Now all this is enough to send the average songartist right down to the basement to find that big ol' noose they've been saving for just this occasion, humming an offkey refrain of "The Times They Are A-Changin' " through their nose the while, or at least to seek out some other form of hemp. And of course that's perfectly fine with the other 99 ozillion acoustic guys and gals still out pounding the pavement and haunting the open mikes and posting on Facebrick and Twitbreath and such. Hope springs eternal and all that.

What all these people are hotly pursuing is a phantom of a bygone opera, namely a venue with a built-in audience. Somewhere, they just know it, there's a snug little club with an espresso machine and a couple cute waitresses where the hip and passionate listening crowd that still goes out congregates, there to appreciatively snat their fingers at frighteningly intelligent and intense entertainers who bear a curious resemblance to whoever's having this folkie wet dream. And with that as your heart's desire, how could anyone be satisfied with the usual acoustic venue, donations and treats at the local cybercafe with a attentive audience of three open laptops and a grumpy barrista who isn't getting tipped either?

But hey, buck up, bucko! Turn that frown upside down! Don't you know it's the Age of Enterprise? Why, our rugged pioneer forebears would hoot, simply hoot at such bleating self-abjuration! Shoot, Sparky, any punk worth his safety-pinned sneer can give you the Word, and the Word isn't a word, it's an acronym!! DIY, lads and lassies, DEE EYE WHYYYY.

This last, while obviously an advertisement from the Wage Reduction Council Of Greater Industrial America LLC™, is equally obviously Hobson's Mare for the unconscionably large majority of us who weren't popped out of the chute clutching a trust fund in our fat baby fingers. Like it or spike it, there ain't no Man With A Cigar coming down from the 99th floor of the Brickyard Building to put you up under the lights where you belong. If you really want it that bad, you'll just have to Do It Yourself. Which, in long and overwritten form, is the substance of the sermon I've been peddling to fellow inmates of the Folk Asylum for, well, purt' near forever.

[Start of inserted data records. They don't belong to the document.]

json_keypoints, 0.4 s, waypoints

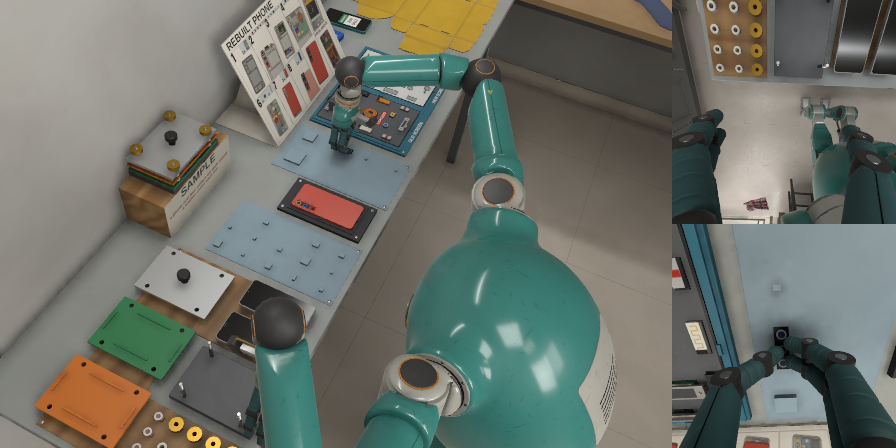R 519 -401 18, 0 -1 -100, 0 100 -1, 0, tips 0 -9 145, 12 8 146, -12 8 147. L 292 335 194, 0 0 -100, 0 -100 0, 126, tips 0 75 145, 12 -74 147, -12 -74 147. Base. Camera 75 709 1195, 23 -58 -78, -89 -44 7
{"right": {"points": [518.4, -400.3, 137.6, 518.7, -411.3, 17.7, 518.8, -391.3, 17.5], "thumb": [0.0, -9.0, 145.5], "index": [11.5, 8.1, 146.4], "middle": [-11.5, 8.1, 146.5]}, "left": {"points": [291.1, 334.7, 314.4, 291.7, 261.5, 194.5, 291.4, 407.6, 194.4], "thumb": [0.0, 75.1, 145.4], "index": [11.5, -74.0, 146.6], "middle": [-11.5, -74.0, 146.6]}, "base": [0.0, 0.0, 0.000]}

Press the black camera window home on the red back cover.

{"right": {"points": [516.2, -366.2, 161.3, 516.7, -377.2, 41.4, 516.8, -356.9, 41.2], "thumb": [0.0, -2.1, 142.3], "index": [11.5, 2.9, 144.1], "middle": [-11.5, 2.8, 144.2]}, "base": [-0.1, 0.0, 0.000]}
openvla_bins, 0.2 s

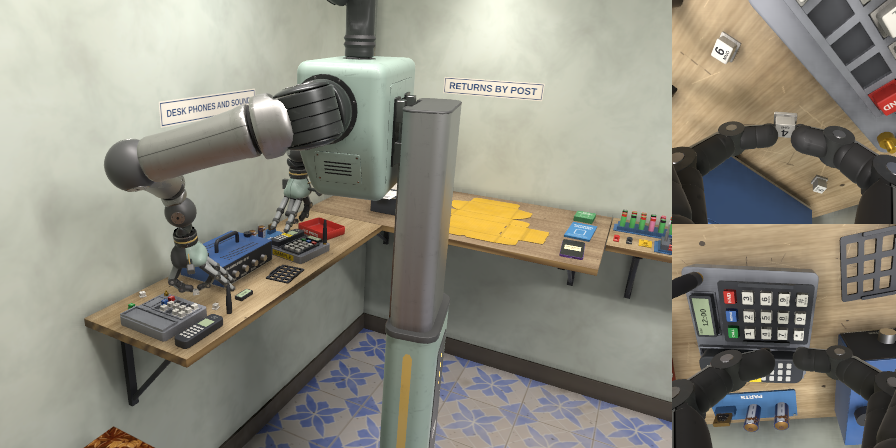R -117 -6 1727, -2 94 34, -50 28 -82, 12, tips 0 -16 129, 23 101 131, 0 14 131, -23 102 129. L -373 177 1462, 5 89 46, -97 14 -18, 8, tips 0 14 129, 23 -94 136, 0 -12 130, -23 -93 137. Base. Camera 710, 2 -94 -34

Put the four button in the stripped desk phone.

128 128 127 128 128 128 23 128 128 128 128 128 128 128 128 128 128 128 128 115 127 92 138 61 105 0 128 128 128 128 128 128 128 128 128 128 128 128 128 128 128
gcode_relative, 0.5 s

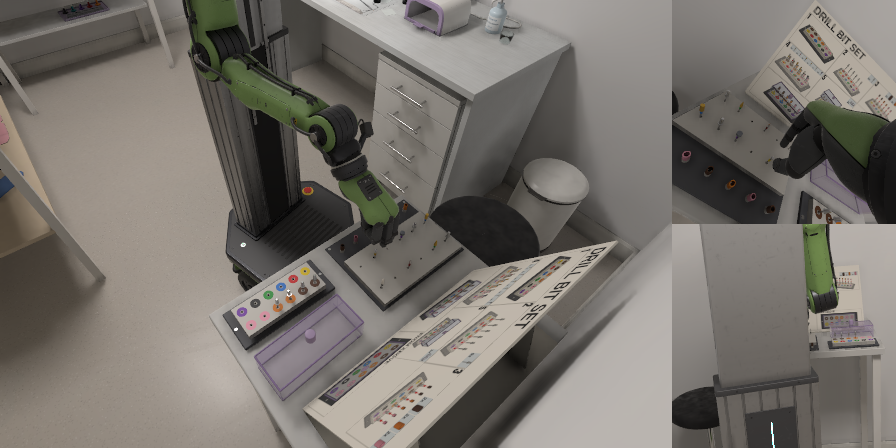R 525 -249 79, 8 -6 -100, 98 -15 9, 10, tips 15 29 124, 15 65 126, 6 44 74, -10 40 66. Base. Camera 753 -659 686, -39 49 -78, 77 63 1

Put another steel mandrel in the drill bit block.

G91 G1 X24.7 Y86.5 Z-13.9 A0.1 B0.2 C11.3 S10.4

Or perhaps it only seems like it.

But in all the time I've been flushing this particular line of fluffery, I've seldom if ever gotten down to brass knuckles and actually, um, Done It Myself. My personal history of self-employment is a lot longer in the discmongering and budget handyman sectors than performing. And my cheap excuse has always been that to give in and accept that you're not the second coming of [insert semi-divine artist of preference here] with all the rights and privileges pertaining thereto is tantamount to admitting that Mom was right and what you really needed was a degree in industrial relations and a nice pension plan and to put that guitar away and study for your algebra exam. That you are, in fact, not too good to get your hands mucked up with dirty, dirty commercialism. Awww, precious.

Now I've done my best to hide my witless self-aggrandizement from myself, blithely blithering about how unfair the biz is and how you need to know people and live in LA and be 30 years younger and 20 pounds lighter and promotion is so impolite and fake and it's haaard. And you know? It's all true. Even the successful guys admit that.

But.

What else are you gonna do? Anyone over forty who still believes in the tooth fairy isn't immature, they're willfully self-deceptive. And like Toranaga says, never lie to yourself. It's fatal.

At this point, I've given up on the choir and started in on my own sour self. I may not be all that, but I'm all I've got, and I might as well pick it up and take it down the road a ways. If I'm not going to kiss 40 years of experience in music adieu, it's time for me to grow some vertebrae and take on the role of James Tiberius Kirk, commander of my own personal Starship Enterprise.

Who knows, it might even work. And even if it doesn't, they can't say I didn't try.